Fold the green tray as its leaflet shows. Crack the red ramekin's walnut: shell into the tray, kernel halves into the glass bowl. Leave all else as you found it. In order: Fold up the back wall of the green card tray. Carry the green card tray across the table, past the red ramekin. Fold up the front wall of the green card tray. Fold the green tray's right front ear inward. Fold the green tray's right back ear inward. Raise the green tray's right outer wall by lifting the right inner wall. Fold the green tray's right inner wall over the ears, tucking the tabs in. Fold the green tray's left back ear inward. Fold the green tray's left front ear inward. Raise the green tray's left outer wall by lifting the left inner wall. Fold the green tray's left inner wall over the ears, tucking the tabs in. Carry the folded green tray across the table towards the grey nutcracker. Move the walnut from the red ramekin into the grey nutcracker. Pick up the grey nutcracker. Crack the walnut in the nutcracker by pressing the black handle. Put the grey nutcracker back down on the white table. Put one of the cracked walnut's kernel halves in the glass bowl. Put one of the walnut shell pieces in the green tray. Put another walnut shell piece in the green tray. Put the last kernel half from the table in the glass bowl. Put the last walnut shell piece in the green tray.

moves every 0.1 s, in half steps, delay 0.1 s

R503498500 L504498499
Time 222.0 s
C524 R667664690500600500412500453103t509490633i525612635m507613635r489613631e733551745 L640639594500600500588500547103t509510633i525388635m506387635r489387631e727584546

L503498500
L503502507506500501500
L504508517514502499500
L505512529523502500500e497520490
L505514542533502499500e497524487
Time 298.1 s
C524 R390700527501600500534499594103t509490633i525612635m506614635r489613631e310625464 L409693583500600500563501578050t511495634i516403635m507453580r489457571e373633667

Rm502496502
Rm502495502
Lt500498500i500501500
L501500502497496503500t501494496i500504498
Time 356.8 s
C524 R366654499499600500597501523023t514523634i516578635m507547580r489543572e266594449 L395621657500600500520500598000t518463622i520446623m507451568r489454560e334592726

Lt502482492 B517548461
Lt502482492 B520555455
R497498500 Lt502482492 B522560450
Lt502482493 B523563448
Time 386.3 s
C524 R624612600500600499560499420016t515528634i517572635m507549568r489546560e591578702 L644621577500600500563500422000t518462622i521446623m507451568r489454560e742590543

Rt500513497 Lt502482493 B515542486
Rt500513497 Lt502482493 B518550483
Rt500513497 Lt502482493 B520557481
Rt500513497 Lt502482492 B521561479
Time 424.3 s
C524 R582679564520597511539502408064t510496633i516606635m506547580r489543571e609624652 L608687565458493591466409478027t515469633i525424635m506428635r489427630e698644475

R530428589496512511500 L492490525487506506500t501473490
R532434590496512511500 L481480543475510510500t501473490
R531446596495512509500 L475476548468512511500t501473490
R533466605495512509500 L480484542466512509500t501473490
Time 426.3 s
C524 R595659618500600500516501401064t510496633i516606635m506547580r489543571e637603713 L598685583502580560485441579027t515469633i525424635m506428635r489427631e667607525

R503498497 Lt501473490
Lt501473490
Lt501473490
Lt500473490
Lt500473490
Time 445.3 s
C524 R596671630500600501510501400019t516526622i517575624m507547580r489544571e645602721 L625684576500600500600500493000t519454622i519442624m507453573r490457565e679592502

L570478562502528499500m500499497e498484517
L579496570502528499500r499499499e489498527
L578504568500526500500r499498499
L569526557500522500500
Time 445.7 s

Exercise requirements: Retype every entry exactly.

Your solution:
Fold the green tray as its leaflet shows. Crack the red ramekin's walnut: shell into the tray, kernel halves into the glass bowl. Leave all else as you found it. In order: Fold up the back wall of the green card tray. Carry the green card tray across the table, past the red ramekin. Fold up the front wall of the green card tray. Fold the green tray's right front ear inward. Fold the green tray's right back ear inward. Raise the green tray's right outer wall by lifting the right inner wall. Fold the green tray's right inner wall over the ears, tucking the tabs in. Fold the green tray's left back ear inward. Fold the green tray's left front ear inward. Raise the green tray's left outer wall by lifting the left inner wall. Fold the green tray's left inner wall over the ears, tucking the tabs in. Carry the folded green tray across the table towards the grey nutcracker. Move the walnut from the red ramekin into the grey nutcracker. Pick up the grey nutcracker. Crack the walnut in the nutcracker by pressing the black handle. Put the grey nutcracker back down on the white table. Put one of the cracked walnut's kernel halves in the glass bowl. Put one of the walnut shell pieces in the green tray. Put another walnut shell piece in the green tray. Put the last kernel half from the table in the glass bowl. Put the last walnut shell piece in the green tray.

moves every 0.1 s, in half steps, delay 0.1 s

R503498500 L504498499
Time 222.0 s
C524 R667664690500600500412500453103t509490633i525612635m507613635r489613631e733551745 L640639594500600500588500547103t509510633i525388635m506387635r489387631e727584546

L503498500
L503502507506500501500
L504508517514502499500
L505512529523502500500e497520490
L505514542533502499500e497524487
Time 298.1 s
C524 R390700527501600500534499594103t509490633i525612635m506614635r489613631e310625464 L409693583500600500563501578050t511495634i516403635m507453580r489457571e373633667

Rm502496502
Rm502495502
Lt500498500i500501500
L501500502497496503500t501494496i500504498
Time 356.8 s
C524 R366654499499600500597501523023t514523634i516578635m507547580r489543572e266594449 L395621657500600500520500598000t518463622i520446623m507451568r489454560e334592726

Lt502482492 B517548461
Lt502482492 B520555455
R497498500 Lt502482492 B522560450
Lt502482493 B523563448
Time 386.3 s
C524 R624612600500600499560499420016t515528634i517572635m507549568r489546560e591578702 L644621577500600500563500422000t518462622i521446623m507451568r489454560e742590543

Rt500513497 Lt502482493 B515542486
Rt500513497 Lt502482493 B518550483
Rt500513497 Lt502482493 B520557481
Rt500513497 Lt502482492 B521561479
Time 424.3 s
C524 R582679564520597511539502408064t510496633i516606635m506547580r489543571e609624652 L608687565458493591466409478027t515469633i525424635m506428635r489427630e698644475

R530428589496512511500 L492490525487506506500t501473490
R532434590496512511500 L481480543475510510500t501473490
R531446596495512509500 L475476548468512511500t501473490
R533466605495512509500 L480484542466512509500t501473490
Time 426.3 s
C524 R595659618500600500516501401064t510496633i516606635m506547580r489543571e637603713 L598685583502580560485441579027t515469633i525424635m506428635r489427631e667607525

R503498497 Lt501473490
Lt501473490
Lt501473490
Lt500473490
Lt500473490
Time 445.3 s
C524 R596671630500600501510501400019t516526622i517575624m507547580r489544571e645602721 L625684576500600500600500493000t519454622i519442624m507453573r490457565e679592502

L570478562502528499500m500499497e498484517
L579496570502528499500r499499499e489498527
L578504568500526500500r499498499
L569526557500522500500
Time 445.7 s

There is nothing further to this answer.